Each train set will have 477 second-class and 85 first-class seats, three wheelchair spaces, eight bicycle spaces, a separate toddler area and a family area with play area. Trains will be equipped with Wi-Fi, blind spot detection cameras, onboard entertainment (ICE portal), passenger information systems with real-time data and luggage space. Each trainset will have a bistro car, family areas, 3 wheelchair spaces, and 8 bicycle spaces in the driving trailer. Window glass will be designed to improve signal reception for mobile devices.
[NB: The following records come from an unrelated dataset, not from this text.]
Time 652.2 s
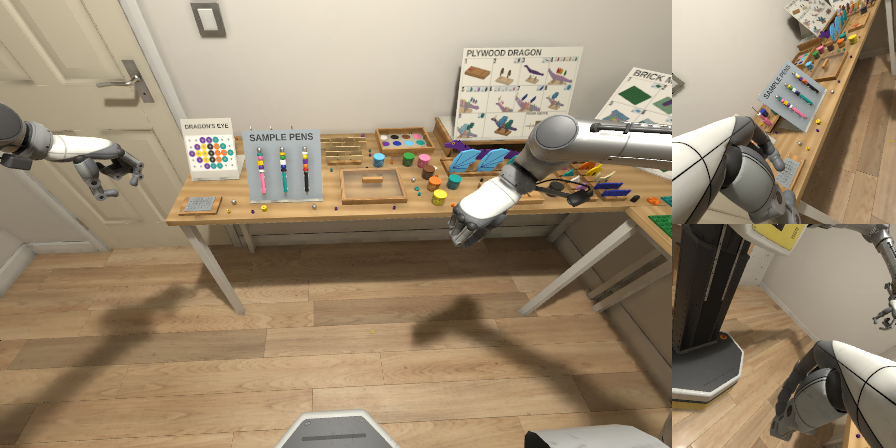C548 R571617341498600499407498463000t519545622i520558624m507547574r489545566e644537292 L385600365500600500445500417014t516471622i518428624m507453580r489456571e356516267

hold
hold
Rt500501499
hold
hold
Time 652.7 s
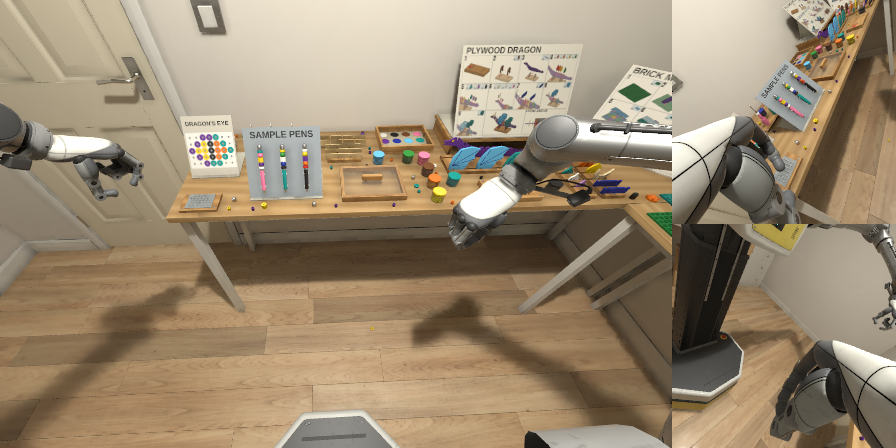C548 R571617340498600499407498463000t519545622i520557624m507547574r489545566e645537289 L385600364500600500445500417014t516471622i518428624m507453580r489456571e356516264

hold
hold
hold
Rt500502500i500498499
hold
Step free entry is possible at suitably constructed platforms due to a continuous 760 mm entry and floor height - one of the standard European platform heights. This helps ensure accessibility in Germany and the Netherlands.

== Routes ==
According to Deutsche Bahn, the trains were originally planned to be put in service from the 2023/24 timetable change onwards and would have appeared on the Berlin - Amsterdam route and then from the summer of 2024 onwards holiday services between Berlin, Cologne, Karlsruhe and Westerland (on Sylt). It was later reported that entry into service would be delayed from autumn 2024 to the middle of 2025, with delays encountered in testing and approval. Further delays were announced in 2025 with entry into service on domestic routes in late 2025 the earliest with international services not before mid-2026. In August 2025, DB confirmed the first trains would enter service with the December timetable change. The first trainsets are likely to work services between Berlin and Cologne.

As of 2019, DB Fernverkehr planned to use the new trains on the following routes:

- Berlin–Amsterdam
- Cologne–Oberstdorf (Winter seasonal)
- Berlin–Westerland (Sylt) (Summer seasonal)
- Cologne–Westerland (Sylt) (Summer seasonal)
- Karlsruhe–Westerland (Sylt) (Summer seasonal)

== Other versions ==
Danske Statsbaner (DSB) has ordered similar higher-speed trains for cross border long distance routes between Denmark and Germany.
DSB put the trains into passenger service 1 November 2025 between Østerport and Fredericia, and on 3 November 2025 between Copenhagen and Hamburg.

In March 2025, German media reported that DB Fernverkehr's competitor FlixTrain was negotiating with Talgo to buy 63 similar trains. In May 2025 FlixTrain announced their firm order of 30 Talgo 230 high speed trains (optionally up to 65) and maintenance, for €1.06 billion (with options up to €2.4 billion).